This arrangement is fine for normal digital compositing operations—until you need to pull a key on a bluescreen (or greenscreen). The eye may not care about the half resolution color in 4:2:2 sampling but your digital keyer does. The keyer is trying to use the color information in the image to create a matte, but the color information is half resolution. This makes for bad mattes. It gets worse.
4:2:2 is not the worst-case; it is the best-case. There are other video standards out there which sample the chrominance even less. They are known as 4:2:0 and 4:1:1 sampling, and there are others, each worse than the last. The client should not be trying to shoot bluescreens with these low-quality video cameras, but they will anyway because the cameras and tapes are cheap, the pictures look OK on their monitor, and they don’t know any better. Usually by the time you get involved the video will already be shot so all you can do is grin and bear it.
Figure 11-8 Bluescreen RGB channels
Figure 11-9 Y channel of the YUV version
Figure 11-10 UV channels of the YUV version
There is one little trick that you can use which can help with the sub-sampled color when pulling a matte for a bluescreen shot, and that is to add a gentle blur to the UV channels. We will use the closeup of the bluescreen in Figure 11-8 as an example. The first step is to convert the bluescreen RGB image to YUV. You can now see the difference in horizontal resolution between the Y channel in Figure 11-9 and the UV channels in Figure 11-10.
Figure 11-11 Comp with original bluescreen
Figure 11-12 Comp with blurred UV channels
Figure 11-13 Blurred UV channels
Next, give only the UV channels a gentle blur like the example in Figure 11-13. Be sure not to blur the Y channel. We need all of its detail for the keyer. Now convert the blurred UV version of the YUV image back to RGB and present it to your digital keyer. The example in Figure 11-11 shows a composite using the original bluescreen from Figure 11-8. You can see a noticeable improvement between it and the blurred UV version in Figure 11-12. It’s not perfect, but it can help.
There is such a thing as 4:4:4 video, which was actually developed for the demands of visual effects shots. It is, in effect, a true RGB video with equal information for the luminance and chrominance channels. If you should be so lucky as to get a hold of any of this video you will find it does not have any of the color sub-sampling problems we have seen here and it should be a joy to key—for video.
11.1.4 Coping with Edge Enhancement
Tragically, there is no coping with edge enhancement. It is a built-in feature of video cameras that applies a sharpening filter to the video image, which creates an edge artifact that wreaks havoc with a keyer trying to pull a matte on bluescreen or greenscreen. Figure 11-14 shows the original greenscreen, a normal red channel, and a sharpened red channel. (To view a high resolution version see www.compositingVFX.com/CH11/Figure 11-14.tif)

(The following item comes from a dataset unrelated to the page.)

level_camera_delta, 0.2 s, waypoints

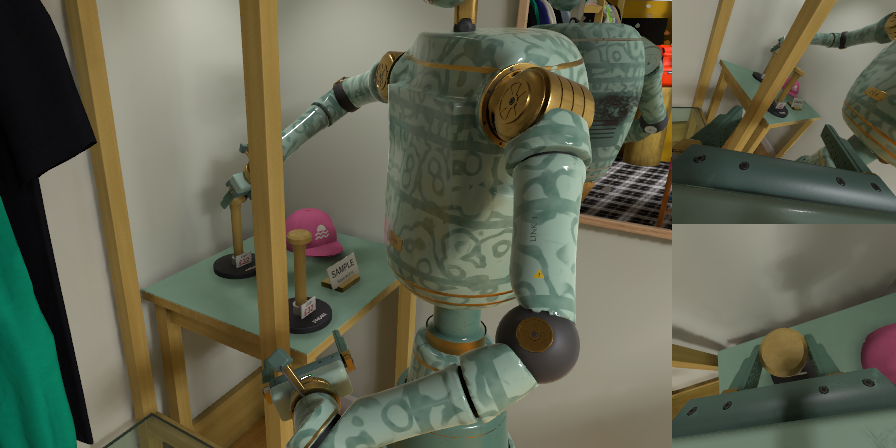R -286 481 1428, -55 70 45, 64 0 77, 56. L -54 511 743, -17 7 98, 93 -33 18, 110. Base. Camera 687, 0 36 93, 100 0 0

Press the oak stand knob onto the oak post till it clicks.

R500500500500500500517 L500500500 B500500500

The sharpened red channel has an arrow pointing out the artifact, which is the bright line around the outer edge of the character. Depending on the colors in the picture it can be a dark line. As far as the keyer is concerned, there should be no lines at all.
Figure 11-14 Edge enhancement artifact
When bluescreens are captured on video the edge enhancement feature of the video camera must be turned off to avoid introducing this edge artifact. It disturbs the true relationship between the color channels right at the critical edges causing the keyer to get confused and introduce its own edge artifact into the composite. One possible solution is to try some plug-ins that have been developed that claim to be able fix the problem. The best fix is not to put the artifact in the picture in the first place.

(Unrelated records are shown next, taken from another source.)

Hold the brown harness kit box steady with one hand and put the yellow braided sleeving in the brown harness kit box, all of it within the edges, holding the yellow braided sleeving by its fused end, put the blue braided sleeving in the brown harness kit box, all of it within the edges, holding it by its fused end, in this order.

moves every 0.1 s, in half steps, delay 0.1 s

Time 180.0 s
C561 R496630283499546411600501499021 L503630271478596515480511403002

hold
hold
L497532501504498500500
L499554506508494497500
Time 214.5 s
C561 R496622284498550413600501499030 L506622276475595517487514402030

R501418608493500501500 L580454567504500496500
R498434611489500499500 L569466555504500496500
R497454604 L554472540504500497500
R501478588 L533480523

11.1.5 Coping with Frame Rates
It is often said that NTSC video has a frame rate of 30 fps (frames per second), but of course, this isn’t really true. Its true frame rate is 29.97 fps. The original black and white TV used to be an honest 30 fps, but when the color signal was added back in 1953 they had to shift the signal 0.1% slower to solve a natty technical problem. This has introduced a problem for the rest of us—confusion. True 30 fps and 60 fps video standards have recently been added for SDTV. The problem is that some equipment and software manufacturers label their buttons and knobs as “30 fps” which now might be either a true 30 fps or simply shorthand for 29.97. When working with software that has a pop-up menu listing a selection of frame rates and you see both 29.97 and 30 you can assume the “30” choice is an honest 30 fps.
We all know that film runs at 24 fps, but sometimes you will see something labeled as 23.98. The film does run at an honest 24 fps in the movie theater, but when it gets transferred to video the film’s 24 fps has to be converted to NTSC’s 29.97, not 30 fps. This means that the film’s 24 fps will be 0.1% slower, which comes out to 23.98 frames of film per second.

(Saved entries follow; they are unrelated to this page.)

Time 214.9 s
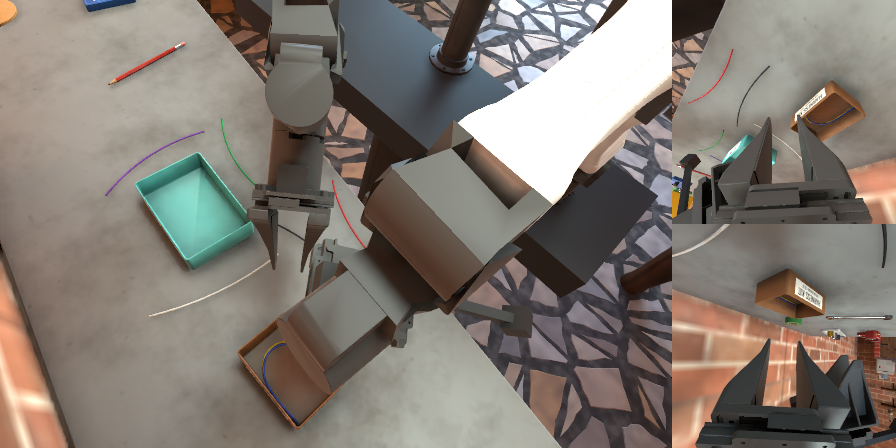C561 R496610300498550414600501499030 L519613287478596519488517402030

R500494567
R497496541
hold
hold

PAL does run at an honest 25 frames per second and there is no slick way to retime the 25 fps into NTSC’s 30 fps. When 24 fps film is transferred to PAL the film is simply transferred frame to frame so it ends up running at 25 fps on TV. This speeds the movie up by 4%, but nobody notices. This does raise the pitch of the sound track noticeably but that is an easy fix.
11.1.6 Coping with Timecode
While we look at the length of a shot in terms of its number of frames, video people measure their work in time and frames—so many hours, minutes, seconds, and frames. This they call timecode and it is written thus—03:20:17:12—which is read as three hours, 20 minutes, 17 seconds, and 12 frames. You need to know this because the client may hand you a videotape and simply tell you that the shot you are to work on is located at 03:20:17:12, so you will have to know what that means.
Another side effect of the 29.97 frame rate instead of the honest 30 fps cited above is that the timecode for video drifts off from real time. At an honest 30 fps there would be exactly 108,000 frames of video in one hour. But at 29.97 there are actually only 107,892 frames in an hour—a difference of 108 frames per hour. Because timecode is really counting frames of video, these extra 108 frames mean that an “NTSC hour” would run 3.6 seconds longer than a real hour. We can’t be having that when broadcasting a television show. This just keeps getting better.
The brilliant solution is drop-frame timecode. To keep the slightly slow-running timecode clock in sync with real time they wait until the timecode is almost one full frame behind real time, then skip (drop) the next timecode to catch up. So in one hour 108 timecode frames will be dropped out so the show will display a timecode of exactly one hour when the clock says one hour is up. Sometimes you will be given a videotape that has non-drop-frame timecode, which is more appropriate for production and visual effects. If a videotape has non-drop-frame timecode you should find “NDF” in big letters on the label somewhere. If it is drop-frame they should put “DF” on it.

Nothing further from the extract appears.